В южном направлении Северный тракт, дотянувшись до реки Апенраде, круто поворачивал на восток, к Длинной Лошади. Примерно в двух днях пути от деревни начинались владения герцога Ллевеллина, правда, для того, чтобы достичь замка Драмланриг, в котором обретался Пемброк Даннидир, пришлось бы ехать ещё дня три-четыре.
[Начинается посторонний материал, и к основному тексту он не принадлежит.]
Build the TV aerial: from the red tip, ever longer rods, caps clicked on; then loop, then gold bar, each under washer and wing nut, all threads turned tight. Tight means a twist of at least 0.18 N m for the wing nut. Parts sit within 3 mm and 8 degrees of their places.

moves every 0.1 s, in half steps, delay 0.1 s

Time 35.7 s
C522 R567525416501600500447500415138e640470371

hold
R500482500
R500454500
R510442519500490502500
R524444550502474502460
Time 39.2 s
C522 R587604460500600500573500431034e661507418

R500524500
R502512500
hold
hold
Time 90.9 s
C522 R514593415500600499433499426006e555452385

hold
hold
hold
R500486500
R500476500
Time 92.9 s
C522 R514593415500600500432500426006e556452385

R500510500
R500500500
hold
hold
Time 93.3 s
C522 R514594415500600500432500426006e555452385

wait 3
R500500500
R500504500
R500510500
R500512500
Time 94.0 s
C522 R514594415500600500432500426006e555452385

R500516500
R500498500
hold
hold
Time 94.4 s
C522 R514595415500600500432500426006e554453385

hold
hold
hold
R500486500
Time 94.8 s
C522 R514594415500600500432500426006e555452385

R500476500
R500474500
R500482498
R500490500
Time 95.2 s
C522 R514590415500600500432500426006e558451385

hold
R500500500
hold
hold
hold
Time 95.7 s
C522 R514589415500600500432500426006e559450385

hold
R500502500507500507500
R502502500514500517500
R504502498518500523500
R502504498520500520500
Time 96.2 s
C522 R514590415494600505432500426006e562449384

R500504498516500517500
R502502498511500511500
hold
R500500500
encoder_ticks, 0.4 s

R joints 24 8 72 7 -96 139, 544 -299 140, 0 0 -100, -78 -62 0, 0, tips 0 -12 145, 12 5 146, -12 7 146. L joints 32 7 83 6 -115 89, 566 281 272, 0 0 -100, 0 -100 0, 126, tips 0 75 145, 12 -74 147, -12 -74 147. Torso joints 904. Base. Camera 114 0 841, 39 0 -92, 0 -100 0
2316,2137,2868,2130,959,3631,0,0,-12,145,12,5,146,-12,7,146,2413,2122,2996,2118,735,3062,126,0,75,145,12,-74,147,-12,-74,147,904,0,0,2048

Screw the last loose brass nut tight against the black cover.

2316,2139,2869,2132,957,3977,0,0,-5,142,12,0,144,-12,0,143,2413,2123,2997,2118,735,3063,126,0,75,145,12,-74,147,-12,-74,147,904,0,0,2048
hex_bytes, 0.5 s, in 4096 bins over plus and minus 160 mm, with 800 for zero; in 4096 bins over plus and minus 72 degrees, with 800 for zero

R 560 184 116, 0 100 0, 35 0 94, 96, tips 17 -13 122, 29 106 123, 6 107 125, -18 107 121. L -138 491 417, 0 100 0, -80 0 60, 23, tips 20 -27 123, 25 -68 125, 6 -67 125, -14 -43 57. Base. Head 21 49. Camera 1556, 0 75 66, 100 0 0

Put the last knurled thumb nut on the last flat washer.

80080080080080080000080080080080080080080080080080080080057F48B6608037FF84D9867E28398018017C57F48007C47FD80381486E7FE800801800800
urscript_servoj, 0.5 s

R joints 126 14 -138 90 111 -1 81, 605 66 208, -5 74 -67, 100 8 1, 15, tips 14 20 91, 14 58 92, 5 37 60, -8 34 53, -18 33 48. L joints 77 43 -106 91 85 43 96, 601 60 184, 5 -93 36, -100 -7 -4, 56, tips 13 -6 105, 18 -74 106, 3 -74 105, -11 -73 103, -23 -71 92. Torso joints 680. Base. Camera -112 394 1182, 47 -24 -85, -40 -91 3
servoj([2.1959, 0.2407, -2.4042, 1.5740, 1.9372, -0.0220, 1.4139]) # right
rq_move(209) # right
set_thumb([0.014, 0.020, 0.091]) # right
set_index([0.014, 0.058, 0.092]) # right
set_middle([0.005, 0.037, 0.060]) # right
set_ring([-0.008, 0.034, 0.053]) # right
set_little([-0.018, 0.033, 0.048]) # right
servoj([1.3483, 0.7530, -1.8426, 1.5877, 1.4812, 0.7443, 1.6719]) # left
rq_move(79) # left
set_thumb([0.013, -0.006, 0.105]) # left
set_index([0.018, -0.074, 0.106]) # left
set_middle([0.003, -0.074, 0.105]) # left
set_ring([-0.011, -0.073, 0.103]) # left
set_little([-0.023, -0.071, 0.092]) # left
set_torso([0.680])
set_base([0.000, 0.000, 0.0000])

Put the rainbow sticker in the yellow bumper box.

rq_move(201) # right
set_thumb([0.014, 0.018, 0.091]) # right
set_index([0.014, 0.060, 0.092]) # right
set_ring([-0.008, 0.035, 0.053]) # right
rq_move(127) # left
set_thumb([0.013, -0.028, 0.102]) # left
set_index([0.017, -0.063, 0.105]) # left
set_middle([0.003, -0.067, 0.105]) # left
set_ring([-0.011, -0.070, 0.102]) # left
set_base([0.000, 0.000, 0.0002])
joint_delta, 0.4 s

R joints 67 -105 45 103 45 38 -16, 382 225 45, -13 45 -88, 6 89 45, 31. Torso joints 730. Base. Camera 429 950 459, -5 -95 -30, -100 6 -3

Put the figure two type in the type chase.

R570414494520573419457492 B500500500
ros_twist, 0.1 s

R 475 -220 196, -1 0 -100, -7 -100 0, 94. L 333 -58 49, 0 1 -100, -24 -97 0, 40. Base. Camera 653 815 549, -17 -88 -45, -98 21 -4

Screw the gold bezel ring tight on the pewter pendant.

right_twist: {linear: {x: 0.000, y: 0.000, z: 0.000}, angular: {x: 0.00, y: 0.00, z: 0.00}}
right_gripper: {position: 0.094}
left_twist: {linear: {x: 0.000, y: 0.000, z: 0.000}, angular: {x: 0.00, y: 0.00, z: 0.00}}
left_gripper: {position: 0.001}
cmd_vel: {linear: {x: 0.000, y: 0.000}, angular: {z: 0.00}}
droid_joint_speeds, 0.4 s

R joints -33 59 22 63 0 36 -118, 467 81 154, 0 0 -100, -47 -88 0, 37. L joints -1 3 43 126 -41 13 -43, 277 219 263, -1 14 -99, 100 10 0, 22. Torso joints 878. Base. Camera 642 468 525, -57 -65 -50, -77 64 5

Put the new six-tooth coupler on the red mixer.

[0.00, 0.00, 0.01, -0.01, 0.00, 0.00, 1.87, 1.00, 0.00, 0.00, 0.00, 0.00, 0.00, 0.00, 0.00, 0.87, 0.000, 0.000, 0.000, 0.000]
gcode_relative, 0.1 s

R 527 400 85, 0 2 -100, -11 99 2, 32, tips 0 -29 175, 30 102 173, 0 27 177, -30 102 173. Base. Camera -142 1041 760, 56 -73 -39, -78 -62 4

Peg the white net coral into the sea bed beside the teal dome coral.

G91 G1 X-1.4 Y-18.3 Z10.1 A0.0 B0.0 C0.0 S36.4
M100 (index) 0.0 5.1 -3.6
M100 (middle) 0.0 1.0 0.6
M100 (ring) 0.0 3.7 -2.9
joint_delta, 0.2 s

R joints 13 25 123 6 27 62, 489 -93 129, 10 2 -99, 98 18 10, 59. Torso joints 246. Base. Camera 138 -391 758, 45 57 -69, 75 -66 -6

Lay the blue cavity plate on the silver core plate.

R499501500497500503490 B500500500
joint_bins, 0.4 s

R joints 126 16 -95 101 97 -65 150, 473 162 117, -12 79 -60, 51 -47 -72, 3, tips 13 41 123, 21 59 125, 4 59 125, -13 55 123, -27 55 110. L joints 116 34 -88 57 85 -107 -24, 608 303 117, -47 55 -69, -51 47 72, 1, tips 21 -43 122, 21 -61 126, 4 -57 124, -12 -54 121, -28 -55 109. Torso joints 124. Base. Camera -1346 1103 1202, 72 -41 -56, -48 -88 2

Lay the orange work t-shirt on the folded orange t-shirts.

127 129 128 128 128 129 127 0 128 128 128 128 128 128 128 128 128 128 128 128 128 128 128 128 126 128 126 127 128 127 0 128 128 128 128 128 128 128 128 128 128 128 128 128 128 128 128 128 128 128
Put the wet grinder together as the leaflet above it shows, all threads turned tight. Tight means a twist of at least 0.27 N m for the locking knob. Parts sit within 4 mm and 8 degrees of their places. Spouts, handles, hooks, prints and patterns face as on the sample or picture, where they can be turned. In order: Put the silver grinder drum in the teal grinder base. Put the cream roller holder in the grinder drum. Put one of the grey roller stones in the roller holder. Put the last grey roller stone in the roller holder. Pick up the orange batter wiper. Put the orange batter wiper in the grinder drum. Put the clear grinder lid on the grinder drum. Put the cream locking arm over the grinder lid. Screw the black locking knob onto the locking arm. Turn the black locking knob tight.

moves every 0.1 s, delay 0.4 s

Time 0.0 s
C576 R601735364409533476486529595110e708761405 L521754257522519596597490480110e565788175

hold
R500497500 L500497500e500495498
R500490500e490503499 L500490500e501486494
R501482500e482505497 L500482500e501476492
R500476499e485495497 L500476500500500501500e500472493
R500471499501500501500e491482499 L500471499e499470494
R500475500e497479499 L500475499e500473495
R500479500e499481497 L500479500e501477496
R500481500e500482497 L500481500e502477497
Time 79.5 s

Причиной резкой перемены направления тракта был огромный овраг, почти пропасть, в который сверкающим водопадом низвергалась Апенраде; по ту сторону оврага виднелся густой лес, взбиравшийся на высокие горы и расстилавшийся до самой Стены. Овраг этот, как говорили, тянулся на восток и юго-восток до самого моря, превращаясь в самый настоящий фьорд, в который на добрый десяток миль вглубь могли заходить даже самые крупные корабли. Сейчас дорога шла в полумиле от края этой пропасти; в давние времена, во время постройки тракта, овраг находился намного дальше, но ветер и вода мало-помалу делали своё дело, обрушивая его края. Через какое-то время, наверное, овраг грозил поглотить и саму дорогу, но пока между ней и пропастью лежали крестьянские поля с какими-то низкорослыми деревьями.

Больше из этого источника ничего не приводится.